Визит был окончен; отец и дяди опять низко поклонились и подошли к ее руке; царевна обхватила шею отца и поцеловала его.
Наступал вечер. Царевна после всех волнений была почти больна. Боярыни ее оставили, но их место заняли бабка Желябужская и боярыня Милюкова.
Царевна начала тяготиться даже присутствием бабки, ей хотелось остаться одной, подумать, но ее не оставляли ни на минуту, не спускали с нее глаз.

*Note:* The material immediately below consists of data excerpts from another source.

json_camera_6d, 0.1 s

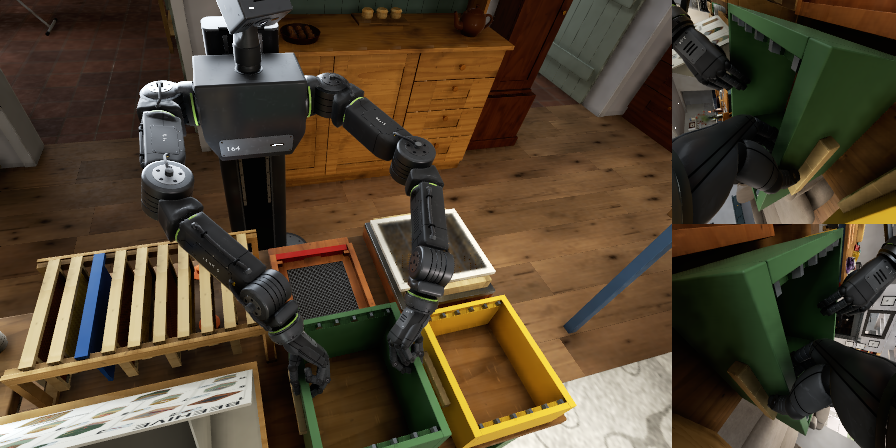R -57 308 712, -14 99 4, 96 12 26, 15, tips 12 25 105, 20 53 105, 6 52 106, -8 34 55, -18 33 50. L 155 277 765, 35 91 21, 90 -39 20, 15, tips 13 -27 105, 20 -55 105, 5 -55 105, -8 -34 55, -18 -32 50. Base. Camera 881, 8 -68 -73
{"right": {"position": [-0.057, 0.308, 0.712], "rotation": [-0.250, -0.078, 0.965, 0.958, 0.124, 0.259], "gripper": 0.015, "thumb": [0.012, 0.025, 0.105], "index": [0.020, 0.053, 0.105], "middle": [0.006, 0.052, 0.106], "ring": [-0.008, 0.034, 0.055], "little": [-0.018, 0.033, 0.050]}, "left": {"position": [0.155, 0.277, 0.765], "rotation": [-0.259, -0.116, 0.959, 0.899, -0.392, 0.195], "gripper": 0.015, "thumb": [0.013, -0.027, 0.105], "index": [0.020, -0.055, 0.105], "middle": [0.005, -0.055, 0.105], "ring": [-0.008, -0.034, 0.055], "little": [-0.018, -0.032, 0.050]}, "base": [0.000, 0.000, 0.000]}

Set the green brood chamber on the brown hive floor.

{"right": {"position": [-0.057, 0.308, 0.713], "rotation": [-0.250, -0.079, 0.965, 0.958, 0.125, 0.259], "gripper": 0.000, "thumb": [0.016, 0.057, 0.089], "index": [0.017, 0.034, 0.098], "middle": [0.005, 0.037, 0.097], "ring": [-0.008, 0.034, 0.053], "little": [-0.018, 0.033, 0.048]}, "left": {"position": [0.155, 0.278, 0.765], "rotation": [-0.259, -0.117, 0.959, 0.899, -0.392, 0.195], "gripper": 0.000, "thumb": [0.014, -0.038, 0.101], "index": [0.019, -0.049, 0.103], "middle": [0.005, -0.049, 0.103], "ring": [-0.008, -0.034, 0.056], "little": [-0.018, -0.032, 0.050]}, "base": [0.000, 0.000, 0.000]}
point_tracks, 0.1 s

«Господи, да это тюрьма какая-то!» – подумала она и тоскливо огляделась.
– Устала, царевна? – заботливо спрашивает ее бабка.
– Устала, бабушка, хочется вздохнуть немножко, посидеть… одной, – нерешительно произнесла последнее слово царевна.
– Что ж, останься, мы, пожалуй, уйдем, – промолвила бабушка, поглядывая вопросительно на Милюкову.
Та поднялась, и они вышли.
Царевна взглянула свободнее, какая-то тяжесть спала с нее. Она вздохнула и слегка потянулась.
Небо было красно, обещал быть мороз. Царевна подошла к окну. Перед ней богатой панорамой разбросилось Замоскворечье, внизу лежала закованная в лед Москва-река, десятки церквей возвышались над деревянными постройками тогдашней Москвы.
«Ведь это все мое теперь, – думала царевна, бросая взгляд на развернувшуюся перед ней картину, – все мое… и эти дома, и реки… и все, все».
Долго стояла она, глядя в окно, а тени все гуще и гуще ложились на город, в покое делалось темно, пришли зажигать свечи; царевна отошла от окна и села в кресло.
«А муж у меня красивый какой будет, – думалось ей, – да какой добрый, ласковый… любить будет крепко».
И перед ней встала фигура молодого царя. Царевна с улыбкой вспоминает о нем, но мало-помалу фигура эта как-то стушевывается и исчезает, ее заменяет другая… другой человек, другое лицо: глаза этого выразительнее, лицо смелее, красивее… Царевна задумалась.